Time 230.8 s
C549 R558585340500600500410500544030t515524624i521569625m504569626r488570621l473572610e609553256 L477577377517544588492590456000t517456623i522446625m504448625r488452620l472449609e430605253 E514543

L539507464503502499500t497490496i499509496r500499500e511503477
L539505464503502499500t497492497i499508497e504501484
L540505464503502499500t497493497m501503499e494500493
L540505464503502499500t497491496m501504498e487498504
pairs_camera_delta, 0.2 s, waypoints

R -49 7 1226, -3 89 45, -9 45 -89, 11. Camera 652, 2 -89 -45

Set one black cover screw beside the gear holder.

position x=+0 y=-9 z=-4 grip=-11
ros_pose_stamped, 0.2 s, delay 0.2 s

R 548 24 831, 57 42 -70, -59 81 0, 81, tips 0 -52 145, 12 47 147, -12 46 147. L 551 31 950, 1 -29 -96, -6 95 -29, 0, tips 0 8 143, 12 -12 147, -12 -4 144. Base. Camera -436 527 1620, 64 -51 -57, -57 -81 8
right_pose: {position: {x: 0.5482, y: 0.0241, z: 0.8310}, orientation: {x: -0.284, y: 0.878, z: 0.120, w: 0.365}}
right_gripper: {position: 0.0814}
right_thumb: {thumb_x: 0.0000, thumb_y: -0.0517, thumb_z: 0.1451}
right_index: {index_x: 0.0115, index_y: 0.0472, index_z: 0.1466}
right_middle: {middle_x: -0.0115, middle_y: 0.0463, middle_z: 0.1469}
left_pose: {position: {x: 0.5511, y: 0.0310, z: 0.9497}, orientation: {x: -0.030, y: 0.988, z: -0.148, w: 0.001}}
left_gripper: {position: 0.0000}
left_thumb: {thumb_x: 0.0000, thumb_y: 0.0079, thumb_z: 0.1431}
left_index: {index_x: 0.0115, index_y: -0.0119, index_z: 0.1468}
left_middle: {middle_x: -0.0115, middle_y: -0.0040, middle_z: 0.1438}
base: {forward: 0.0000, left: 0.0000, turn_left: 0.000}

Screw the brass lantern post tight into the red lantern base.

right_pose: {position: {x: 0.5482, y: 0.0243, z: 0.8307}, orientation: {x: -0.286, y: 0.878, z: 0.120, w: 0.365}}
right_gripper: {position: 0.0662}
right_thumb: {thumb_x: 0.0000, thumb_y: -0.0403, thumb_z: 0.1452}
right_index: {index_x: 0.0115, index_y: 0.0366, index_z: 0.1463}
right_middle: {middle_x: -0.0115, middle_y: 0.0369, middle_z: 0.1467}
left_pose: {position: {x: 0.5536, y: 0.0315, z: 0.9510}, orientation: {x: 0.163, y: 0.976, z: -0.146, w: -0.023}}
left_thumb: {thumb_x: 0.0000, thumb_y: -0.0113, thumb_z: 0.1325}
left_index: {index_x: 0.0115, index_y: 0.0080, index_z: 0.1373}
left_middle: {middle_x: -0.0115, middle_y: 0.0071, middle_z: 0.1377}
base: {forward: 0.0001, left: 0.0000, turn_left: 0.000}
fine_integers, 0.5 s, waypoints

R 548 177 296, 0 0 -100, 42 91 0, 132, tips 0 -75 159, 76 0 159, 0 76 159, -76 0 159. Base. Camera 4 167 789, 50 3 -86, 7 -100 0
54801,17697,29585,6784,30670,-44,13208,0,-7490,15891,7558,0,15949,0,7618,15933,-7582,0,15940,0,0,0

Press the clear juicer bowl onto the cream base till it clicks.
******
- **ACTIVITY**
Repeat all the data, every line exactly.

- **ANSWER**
Time 230.8 s
C549 R558585340500600500410500544030t515524624i521569625m504569626r488570621l473572610e609553256 L477577377517544588492590456000t517456623i522446625m504448625r488452620l472449609e430605253 E514543

L539507464503502499500t497490496i499509496r500499500e511503477
L539505464503502499500t497492497i499508497e504501484
L540505464503502499500t497493497m501503499e494500493
L540505464503502499500t497491496m501504498e487498504
pairs_camera_delta, 0.2 s, waypoints

R -49 7 1226, -3 89 45, -9 45 -89, 11. Camera 652, 2 -89 -45

Set one black cover screw beside the gear holder.

position x=+0 y=-9 z=-4 grip=-11
ros_pose_stamped, 0.2 s, delay 0.2 s

R 548 24 831, 57 42 -70, -59 81 0, 81, tips 0 -52 145, 12 47 147, -12 46 147. L 551 31 950, 1 -29 -96, -6 95 -29, 0, tips 0 8 143, 12 -12 147, -12 -4 144. Base. Camera -436 527 1620, 64 -51 -57, -57 -81 8
right_pose: {position: {x: 0.5482, y: 0.0241, z: 0.8310}, orientation: {x: -0.284, y: 0.878, z: 0.120, w: 0.365}}
right_gripper: {position: 0.0814}
right_thumb: {thumb_x: 0.0000, thumb_y: -0.0517, thumb_z: 0.1451}
right_index: {index_x: 0.0115, index_y: 0.0472, index_z: 0.1466}
right_middle: {middle_x: -0.0115, middle_y: 0.0463, middle_z: 0.1469}
left_pose: {position: {x: 0.5511, y: 0.0310, z: 0.9497}, orientation: {x: -0.030, y: 0.988, z: -0.148, w: 0.001}}
left_gripper: {position: 0.0000}
left_thumb: {thumb_x: 0.0000, thumb_y: 0.0079, thumb_z: 0.1431}
left_index: {index_x: 0.0115, index_y: -0.0119, index_z: 0.1468}
left_middle: {middle_x: -0.0115, middle_y: -0.0040, middle_z: 0.1438}
base: {forward: 0.0000, left: 0.0000, turn_left: 0.000}

Screw the brass lantern post tight into the red lantern base.

right_pose: {position: {x: 0.5482, y: 0.0243, z: 0.8307}, orientation: {x: -0.286, y: 0.878, z: 0.120, w: 0.365}}
right_gripper: {position: 0.0662}
right_thumb: {thumb_x: 0.0000, thumb_y: -0.0403, thumb_z: 0.1452}
right_index: {index_x: 0.0115, index_y: 0.0366, index_z: 0.1463}
right_middle: {middle_x: -0.0115, middle_y: 0.0369, middle_z: 0.1467}
left_pose: {position: {x: 0.5536, y: 0.0315, z: 0.9510}, orientation: {x: 0.163, y: 0.976, z: -0.146, w: -0.023}}
left_thumb: {thumb_x: 0.0000, thumb_y: -0.0113, thumb_z: 0.1325}
left_index: {index_x: 0.0115, index_y: 0.0080, index_z: 0.1373}
left_middle: {middle_x: -0.0115, middle_y: 0.0071, middle_z: 0.1377}
base: {forward: 0.0001, left: 0.0000, turn_left: 0.000}
fine_integers, 0.5 s, waypoints

R 548 177 296, 0 0 -100, 42 91 0, 132, tips 0 -75 159, 76 0 159, 0 76 159, -76 0 159. Base. Camera 4 167 789, 50 3 -86, 7 -100 0
54801,17697,29585,6784,30670,-44,13208,0,-7490,15891,7558,0,15949,0,7618,15933,-7582,0,15940,0,0,0

Press the clear juicer bowl onto the cream base till it clicks.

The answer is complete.